Мария Баррет

Обманутая


Оксфорд, июль 1984 года

– Ливви! Эй, Ливви! Сюда! – кричала Люси Дикон. Ее пронзительный вопль легко перекрывал плывущий над площадью гомон. Она так усердно махала рукой, что шапочка слетела с ее головы.

Ее мать наклонилась и подняла шапочку. – Люси, пожалуйста! – с укором сказала она. – Веди себя хоть чуточку приличней – это же твой выпуск!

Но ее слова повисли в воздухе: появилась Оливия Дэвис. Пяти футов с восемью дюймами роста, с длинными и загорелыми ногами, слегка прикрытыми мантией и узенькой полоской черной бархатной юбки.

– Люси! – закричала она, пробираясь через толпу других черных мантий, слегка смахивающую на стаю черных ворон.

Девушки кинулись друг-другу в объятия и театрально расцеловались.

– Мой Бог! Ты выглядишь чертовски восхитительно! Какой загар!

Ливви лизнула палец и потерла им свою щеку:

– Не смывается!

Мать Люси смущенно отвернулась от этой картины, размышляя заодно, чем бы отвлечь внимание своего супруга от ног Оливии.

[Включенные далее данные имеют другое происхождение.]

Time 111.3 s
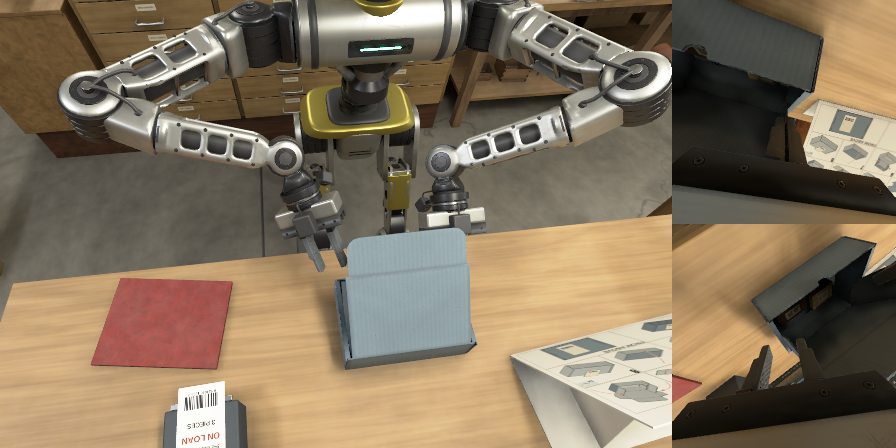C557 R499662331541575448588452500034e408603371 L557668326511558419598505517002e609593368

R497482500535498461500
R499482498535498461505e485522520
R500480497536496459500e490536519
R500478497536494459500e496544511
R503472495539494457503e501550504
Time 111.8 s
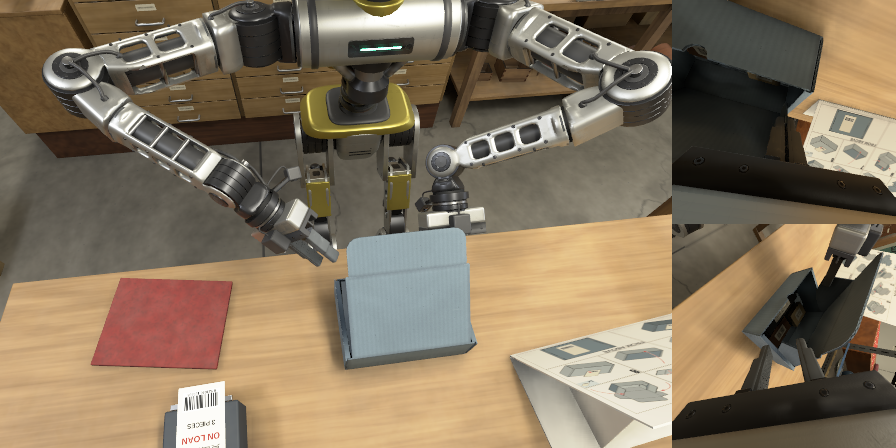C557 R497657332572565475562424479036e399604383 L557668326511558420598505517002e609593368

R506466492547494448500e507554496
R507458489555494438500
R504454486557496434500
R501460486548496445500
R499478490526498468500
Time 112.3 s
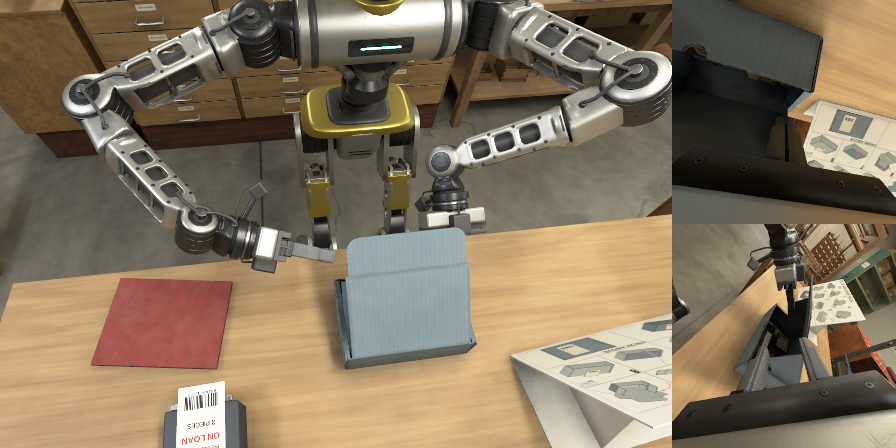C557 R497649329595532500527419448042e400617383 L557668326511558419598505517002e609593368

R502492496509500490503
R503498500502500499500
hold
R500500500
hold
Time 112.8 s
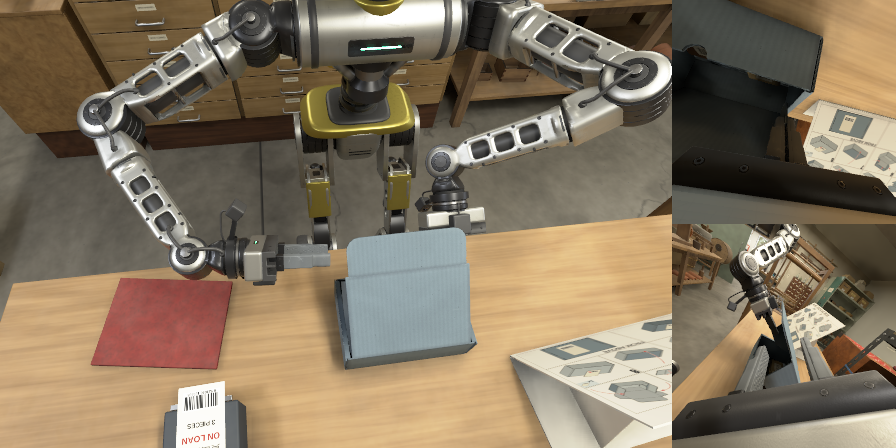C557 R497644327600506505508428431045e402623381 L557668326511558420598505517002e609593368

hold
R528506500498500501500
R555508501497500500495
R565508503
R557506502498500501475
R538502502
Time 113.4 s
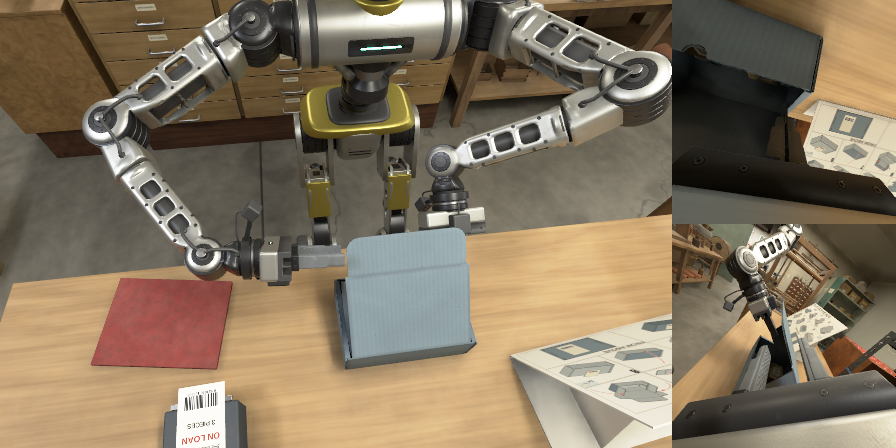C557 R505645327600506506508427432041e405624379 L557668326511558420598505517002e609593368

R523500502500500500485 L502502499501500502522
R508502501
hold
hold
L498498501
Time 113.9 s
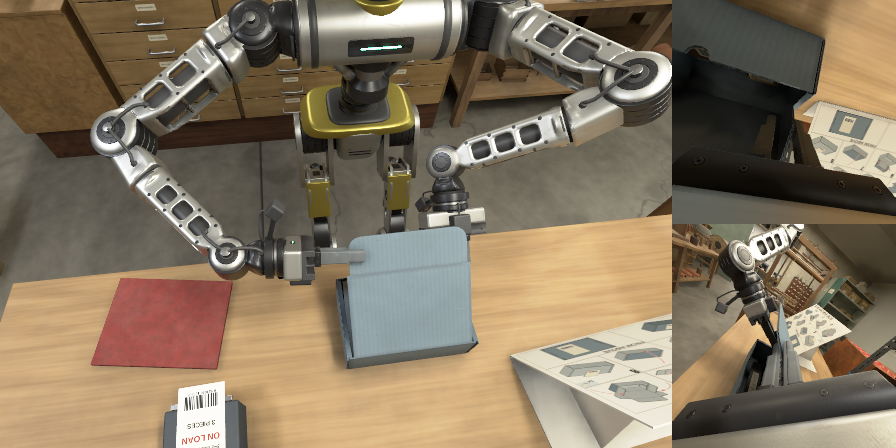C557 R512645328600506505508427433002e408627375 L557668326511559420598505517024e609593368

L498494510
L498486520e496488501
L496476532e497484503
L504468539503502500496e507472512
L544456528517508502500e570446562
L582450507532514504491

– Послушай-ка. – Улыбка Люси погасла. – Целых шесть месяцев ты была с Джеймсом на Дальнем Востоке – и только две открытки! И это – не свинство?

Ливви взяла ее под руку.

– Я действительно виновата. Прости меня, – серьезно сказала она.

Люси искоса взглянула на подругу. Неподдельное раскаяние проступило в лице Оливии. Устоять перед обаянием Ливви было невозможно, и Люси отбросила все обиды.

– Ладно, проехали! Только расскажи мне все. Большая любовь и непреодолимая страсть?

Ливви задумалась, потом воскликнула:

– Сплошное волшебство!

Да, слово «страсть» лучше не произносить. Джеймс что-то очень быстро для молодого мужа перешел к дружеским отношениям. Ливви же была слишком горда, чтобы выражать неудовольствие. И вот сейчас она лгала и изворачивалась.

Решив сменить тему разговора, она посмотрела на родителей Люси и вежливо улыбнулась:

– Вы разрешите мне похитить Люси на несколько минут? Здесь с моей мамой находится Дэвид. Он обещал сделать несколько снимков нашей компании!

Дафна Дикон впервые с момента встречи соизволила вернуть улыбку. Если принимать во внимание связи Оливии, то это вполне мог быть Дэвид Бэйли. Она решила проверить свое предположение и нерешительно спросила.

– Это… Дэвид?..

Но Ливви проигнорировала вопрос. Дафна получила возможность предполагать все что угодно.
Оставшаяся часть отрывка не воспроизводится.